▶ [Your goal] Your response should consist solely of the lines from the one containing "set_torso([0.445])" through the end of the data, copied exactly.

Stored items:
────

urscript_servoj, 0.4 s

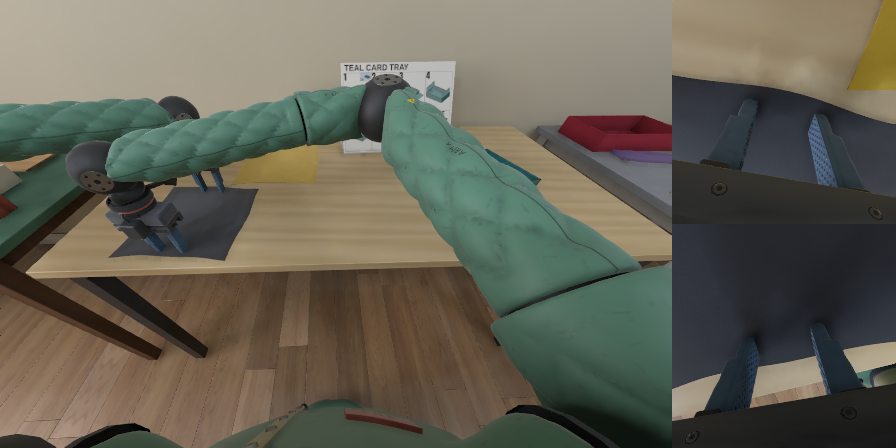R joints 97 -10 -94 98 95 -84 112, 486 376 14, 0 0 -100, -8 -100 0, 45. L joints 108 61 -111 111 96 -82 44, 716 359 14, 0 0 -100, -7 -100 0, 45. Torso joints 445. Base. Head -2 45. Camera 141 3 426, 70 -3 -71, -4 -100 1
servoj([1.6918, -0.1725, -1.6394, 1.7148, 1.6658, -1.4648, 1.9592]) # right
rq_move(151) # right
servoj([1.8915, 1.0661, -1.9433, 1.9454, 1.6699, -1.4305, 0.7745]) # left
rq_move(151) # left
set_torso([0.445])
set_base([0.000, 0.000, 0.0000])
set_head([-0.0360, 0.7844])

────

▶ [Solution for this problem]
set_torso([0.445])
set_base([0.000, 0.000, 0.0000])
set_head([-0.0360, 0.7844])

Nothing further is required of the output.